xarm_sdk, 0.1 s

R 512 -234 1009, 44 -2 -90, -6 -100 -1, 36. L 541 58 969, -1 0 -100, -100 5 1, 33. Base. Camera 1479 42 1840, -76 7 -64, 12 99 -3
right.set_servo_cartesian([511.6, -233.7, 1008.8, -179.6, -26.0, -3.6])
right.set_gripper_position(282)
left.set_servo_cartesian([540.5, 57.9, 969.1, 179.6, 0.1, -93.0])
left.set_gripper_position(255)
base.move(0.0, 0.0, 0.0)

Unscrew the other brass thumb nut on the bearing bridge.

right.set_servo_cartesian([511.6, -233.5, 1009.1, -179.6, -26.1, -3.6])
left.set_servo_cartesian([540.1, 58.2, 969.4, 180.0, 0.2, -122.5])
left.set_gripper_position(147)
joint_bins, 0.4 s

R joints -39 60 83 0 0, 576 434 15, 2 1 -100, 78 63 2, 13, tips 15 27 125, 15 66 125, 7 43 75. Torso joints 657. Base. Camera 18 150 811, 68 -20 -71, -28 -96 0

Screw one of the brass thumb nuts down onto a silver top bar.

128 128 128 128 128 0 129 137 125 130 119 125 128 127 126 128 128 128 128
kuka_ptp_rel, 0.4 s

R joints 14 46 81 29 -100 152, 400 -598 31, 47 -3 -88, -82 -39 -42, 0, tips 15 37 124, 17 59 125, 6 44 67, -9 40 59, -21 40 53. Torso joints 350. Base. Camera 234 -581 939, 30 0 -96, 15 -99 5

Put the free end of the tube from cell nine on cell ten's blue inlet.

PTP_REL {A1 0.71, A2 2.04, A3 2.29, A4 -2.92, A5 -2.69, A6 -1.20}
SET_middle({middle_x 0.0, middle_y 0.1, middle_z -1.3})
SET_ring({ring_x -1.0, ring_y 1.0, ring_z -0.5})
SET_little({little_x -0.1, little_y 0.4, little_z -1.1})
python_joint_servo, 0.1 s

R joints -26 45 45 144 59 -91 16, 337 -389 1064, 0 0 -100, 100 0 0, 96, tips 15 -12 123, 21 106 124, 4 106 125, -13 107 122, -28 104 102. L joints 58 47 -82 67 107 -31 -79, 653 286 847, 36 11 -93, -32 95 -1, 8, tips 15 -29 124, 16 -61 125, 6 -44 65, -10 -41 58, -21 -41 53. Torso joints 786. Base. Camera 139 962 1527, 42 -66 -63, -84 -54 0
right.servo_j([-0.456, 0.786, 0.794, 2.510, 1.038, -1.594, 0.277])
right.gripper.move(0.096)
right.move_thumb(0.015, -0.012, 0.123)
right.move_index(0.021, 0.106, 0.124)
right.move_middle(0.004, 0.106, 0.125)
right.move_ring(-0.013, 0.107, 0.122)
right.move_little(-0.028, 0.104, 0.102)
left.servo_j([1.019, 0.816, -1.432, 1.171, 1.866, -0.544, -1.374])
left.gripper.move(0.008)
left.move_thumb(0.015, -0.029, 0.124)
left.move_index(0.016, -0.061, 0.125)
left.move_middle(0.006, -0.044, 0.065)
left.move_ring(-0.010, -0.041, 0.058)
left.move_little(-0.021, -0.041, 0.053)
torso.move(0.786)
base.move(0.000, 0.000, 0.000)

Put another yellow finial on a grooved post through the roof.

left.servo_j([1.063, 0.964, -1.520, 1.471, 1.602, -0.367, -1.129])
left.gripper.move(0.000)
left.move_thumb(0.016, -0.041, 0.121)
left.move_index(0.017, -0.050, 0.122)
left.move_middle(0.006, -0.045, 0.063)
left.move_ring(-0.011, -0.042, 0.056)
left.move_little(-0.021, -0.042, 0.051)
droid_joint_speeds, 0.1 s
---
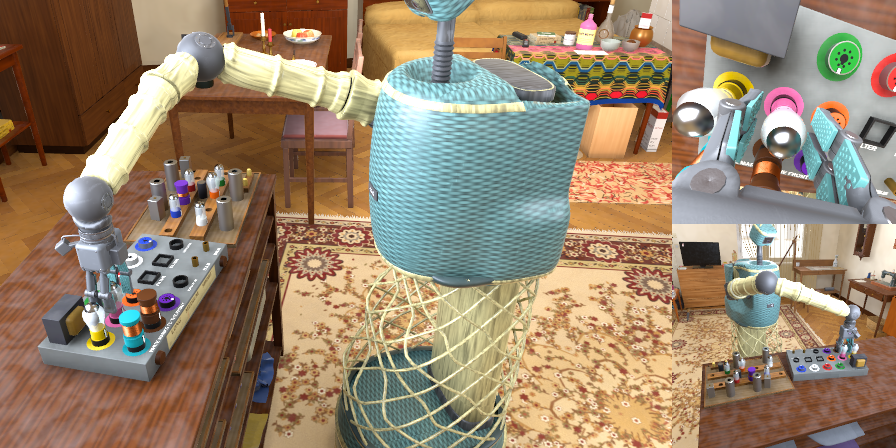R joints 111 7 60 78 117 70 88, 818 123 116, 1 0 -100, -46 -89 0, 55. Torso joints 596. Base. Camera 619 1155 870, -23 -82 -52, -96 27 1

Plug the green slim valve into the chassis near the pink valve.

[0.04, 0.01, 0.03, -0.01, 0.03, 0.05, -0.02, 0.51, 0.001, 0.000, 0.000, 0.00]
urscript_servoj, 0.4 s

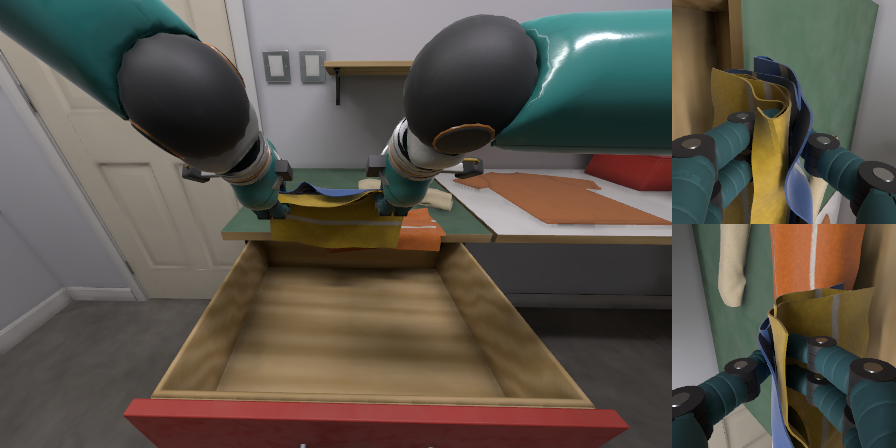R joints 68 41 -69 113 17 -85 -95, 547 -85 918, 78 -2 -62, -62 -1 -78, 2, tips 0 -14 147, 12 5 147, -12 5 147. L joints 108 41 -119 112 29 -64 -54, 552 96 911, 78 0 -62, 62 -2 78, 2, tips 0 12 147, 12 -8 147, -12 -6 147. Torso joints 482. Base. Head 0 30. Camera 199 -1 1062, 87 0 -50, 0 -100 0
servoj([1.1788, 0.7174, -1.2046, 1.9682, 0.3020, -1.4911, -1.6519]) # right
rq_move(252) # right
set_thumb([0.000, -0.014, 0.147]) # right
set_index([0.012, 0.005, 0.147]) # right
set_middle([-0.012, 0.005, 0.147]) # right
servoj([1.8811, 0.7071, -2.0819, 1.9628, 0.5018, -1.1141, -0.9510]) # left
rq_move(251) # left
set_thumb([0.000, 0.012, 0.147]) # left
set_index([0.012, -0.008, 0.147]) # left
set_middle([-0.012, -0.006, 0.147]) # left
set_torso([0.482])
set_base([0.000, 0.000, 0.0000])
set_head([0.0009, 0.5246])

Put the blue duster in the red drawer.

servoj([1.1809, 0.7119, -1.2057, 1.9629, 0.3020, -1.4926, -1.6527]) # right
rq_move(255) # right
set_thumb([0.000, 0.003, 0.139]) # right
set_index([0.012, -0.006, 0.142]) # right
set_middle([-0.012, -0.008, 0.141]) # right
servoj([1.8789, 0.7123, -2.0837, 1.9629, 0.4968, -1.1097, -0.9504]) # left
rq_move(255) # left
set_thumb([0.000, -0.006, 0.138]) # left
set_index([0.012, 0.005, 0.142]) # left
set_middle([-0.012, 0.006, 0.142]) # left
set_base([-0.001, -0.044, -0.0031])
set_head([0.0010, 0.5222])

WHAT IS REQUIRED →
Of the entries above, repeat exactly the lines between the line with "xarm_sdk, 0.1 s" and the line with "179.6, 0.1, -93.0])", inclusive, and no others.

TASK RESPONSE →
xarm_sdk, 0.1 s

R 512 -234 1009, 44 -2 -90, -6 -100 -1, 36. L 541 58 969, -1 0 -100, -100 5 1, 33. Base. Camera 1479 42 1840, -76 7 -64, 12 99 -3
right.set_servo_cartesian([511.6, -233.7, 1008.8, -179.6, -26.0, -3.6])
right.set_gripper_position(282)
left.set_servo_cartesian([540.5, 57.9, 969.1, 179.6, 0.1, -93.0])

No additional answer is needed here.